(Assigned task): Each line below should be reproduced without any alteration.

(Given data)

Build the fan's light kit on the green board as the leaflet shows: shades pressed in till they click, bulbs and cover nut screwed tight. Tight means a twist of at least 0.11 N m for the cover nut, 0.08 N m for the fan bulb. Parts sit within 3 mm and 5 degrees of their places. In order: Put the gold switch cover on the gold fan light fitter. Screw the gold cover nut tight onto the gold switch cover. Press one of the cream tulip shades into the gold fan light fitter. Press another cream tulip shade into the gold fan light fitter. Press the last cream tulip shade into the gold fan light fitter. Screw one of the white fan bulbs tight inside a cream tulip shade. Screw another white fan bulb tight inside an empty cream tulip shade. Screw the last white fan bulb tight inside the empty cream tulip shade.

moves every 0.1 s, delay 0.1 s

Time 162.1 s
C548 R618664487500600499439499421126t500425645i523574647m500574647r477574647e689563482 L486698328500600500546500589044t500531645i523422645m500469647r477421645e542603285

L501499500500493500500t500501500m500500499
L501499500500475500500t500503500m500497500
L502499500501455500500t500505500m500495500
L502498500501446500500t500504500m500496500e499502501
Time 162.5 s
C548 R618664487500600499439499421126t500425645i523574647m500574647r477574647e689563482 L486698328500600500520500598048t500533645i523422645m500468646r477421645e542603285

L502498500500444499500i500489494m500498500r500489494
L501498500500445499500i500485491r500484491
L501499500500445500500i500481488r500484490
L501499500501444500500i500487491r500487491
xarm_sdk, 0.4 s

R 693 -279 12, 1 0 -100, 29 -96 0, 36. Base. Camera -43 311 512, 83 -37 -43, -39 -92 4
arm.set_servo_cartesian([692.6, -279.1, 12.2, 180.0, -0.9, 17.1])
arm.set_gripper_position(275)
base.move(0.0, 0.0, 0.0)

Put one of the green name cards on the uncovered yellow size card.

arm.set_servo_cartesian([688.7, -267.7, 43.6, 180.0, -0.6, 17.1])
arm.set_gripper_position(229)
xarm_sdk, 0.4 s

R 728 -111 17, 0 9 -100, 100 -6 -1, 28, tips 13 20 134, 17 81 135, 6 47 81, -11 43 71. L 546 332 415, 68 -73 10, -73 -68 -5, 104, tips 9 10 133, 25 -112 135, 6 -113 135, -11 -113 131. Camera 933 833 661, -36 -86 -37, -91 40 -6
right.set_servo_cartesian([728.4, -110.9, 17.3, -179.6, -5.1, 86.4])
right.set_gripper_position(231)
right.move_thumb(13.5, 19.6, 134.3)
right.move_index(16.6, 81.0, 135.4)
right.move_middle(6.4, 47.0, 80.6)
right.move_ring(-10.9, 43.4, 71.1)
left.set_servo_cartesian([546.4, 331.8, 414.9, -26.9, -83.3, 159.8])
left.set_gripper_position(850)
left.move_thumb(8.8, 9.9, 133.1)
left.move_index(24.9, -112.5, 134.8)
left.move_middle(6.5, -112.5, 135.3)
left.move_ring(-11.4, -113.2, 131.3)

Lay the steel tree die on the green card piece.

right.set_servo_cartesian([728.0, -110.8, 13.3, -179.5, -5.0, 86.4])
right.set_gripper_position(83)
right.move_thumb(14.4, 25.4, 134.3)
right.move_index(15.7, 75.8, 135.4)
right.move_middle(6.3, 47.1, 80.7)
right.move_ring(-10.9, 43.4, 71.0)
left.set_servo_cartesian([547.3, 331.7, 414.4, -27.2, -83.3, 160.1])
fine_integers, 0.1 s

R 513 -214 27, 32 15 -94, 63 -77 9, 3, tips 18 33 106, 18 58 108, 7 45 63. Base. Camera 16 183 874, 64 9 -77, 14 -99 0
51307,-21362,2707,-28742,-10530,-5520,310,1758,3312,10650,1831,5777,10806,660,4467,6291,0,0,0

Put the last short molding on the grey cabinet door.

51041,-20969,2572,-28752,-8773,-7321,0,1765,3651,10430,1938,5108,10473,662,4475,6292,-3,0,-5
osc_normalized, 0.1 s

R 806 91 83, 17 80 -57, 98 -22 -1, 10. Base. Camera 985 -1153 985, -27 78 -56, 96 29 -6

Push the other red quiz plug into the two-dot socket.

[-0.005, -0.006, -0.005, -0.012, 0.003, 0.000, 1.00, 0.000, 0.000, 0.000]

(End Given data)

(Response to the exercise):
Build the fan's light kit on the green board as the leaflet shows: shades pressed in till they click, bulbs and cover nut screwed tight. Tight means a twist of at least 0.11 N m for the cover nut, 0.08 N m for the fan bulb. Parts sit within 3 mm and 5 degrees of their places. In order: Put the gold switch cover on the gold fan light fitter. Screw the gold cover nut tight onto the gold switch cover. Press one of the cream tulip shades into the gold fan light fitter. Press another cream tulip shade into the gold fan light fitter. Press the last cream tulip shade into the gold fan light fitter. Screw one of the white fan bulbs tight inside a cream tulip shade. Screw another white fan bulb tight inside an empty cream tulip shade. Screw the last white fan bulb tight inside the empty cream tulip shade.

moves every 0.1 s, delay 0.1 s

Time 162.1 s
C548 R618664487500600499439499421126t500425645i523574647m500574647r477574647e689563482 L486698328500600500546500589044t500531645i523422645m500469647r477421645e542603285

L501499500500493500500t500501500m500500499
L501499500500475500500t500503500m500497500
L502499500501455500500t500505500m500495500
L502498500501446500500t500504500m500496500e499502501
Time 162.5 s
C548 R618664487500600499439499421126t500425645i523574647m500574647r477574647e689563482 L486698328500600500520500598048t500533645i523422645m500468646r477421645e542603285

L502498500500444499500i500489494m500498500r500489494
L501498500500445499500i500485491r500484491
L501499500500445500500i500481488r500484490
L501499500501444500500i500487491r500487491
xarm_sdk, 0.4 s

R 693 -279 12, 1 0 -100, 29 -96 0, 36. Base. Camera -43 311 512, 83 -37 -43, -39 -92 4
arm.set_servo_cartesian([692.6, -279.1, 12.2, 180.0, -0.9, 17.1])
arm.set_gripper_position(275)
base.move(0.0, 0.0, 0.0)

Put one of the green name cards on the uncovered yellow size card.

arm.set_servo_cartesian([688.7, -267.7, 43.6, 180.0, -0.6, 17.1])
arm.set_gripper_position(229)
xarm_sdk, 0.4 s

R 728 -111 17, 0 9 -100, 100 -6 -1, 28, tips 13 20 134, 17 81 135, 6 47 81, -11 43 71. L 546 332 415, 68 -73 10, -73 -68 -5, 104, tips 9 10 133, 25 -112 135, 6 -113 135, -11 -113 131. Camera 933 833 661, -36 -86 -37, -91 40 -6
right.set_servo_cartesian([728.4, -110.9, 17.3, -179.6, -5.1, 86.4])
right.set_gripper_position(231)
right.move_thumb(13.5, 19.6, 134.3)
right.move_index(16.6, 81.0, 135.4)
right.move_middle(6.4, 47.0, 80.6)
right.move_ring(-10.9, 43.4, 71.1)
left.set_servo_cartesian([546.4, 331.8, 414.9, -26.9, -83.3, 159.8])
left.set_gripper_position(850)
left.move_thumb(8.8, 9.9, 133.1)
left.move_index(24.9, -112.5, 134.8)
left.move_middle(6.5, -112.5, 135.3)
left.move_ring(-11.4, -113.2, 131.3)

Lay the steel tree die on the green card piece.

right.set_servo_cartesian([728.0, -110.8, 13.3, -179.5, -5.0, 86.4])
right.set_gripper_position(83)
right.move_thumb(14.4, 25.4, 134.3)
right.move_index(15.7, 75.8, 135.4)
right.move_middle(6.3, 47.1, 80.7)
right.move_ring(-10.9, 43.4, 71.0)
left.set_servo_cartesian([547.3, 331.7, 414.4, -27.2, -83.3, 160.1])
fine_integers, 0.1 s

R 513 -214 27, 32 15 -94, 63 -77 9, 3, tips 18 33 106, 18 58 108, 7 45 63. Base. Camera 16 183 874, 64 9 -77, 14 -99 0
51307,-21362,2707,-28742,-10530,-5520,310,1758,3312,10650,1831,5777,10806,660,4467,6291,0,0,0

Put the last short molding on the grey cabinet door.

51041,-20969,2572,-28752,-8773,-7321,0,1765,3651,10430,1938,5108,10473,662,4475,6292,-3,0,-5
osc_normalized, 0.1 s

R 806 91 83, 17 80 -57, 98 -22 -1, 10. Base. Camera 985 -1153 985, -27 78 -56, 96 29 -6

Push the other red quiz plug into the two-dot socket.

[-0.005, -0.006, -0.005, -0.012, 0.003, 0.000, 1.00, 0.000, 0.000, 0.000]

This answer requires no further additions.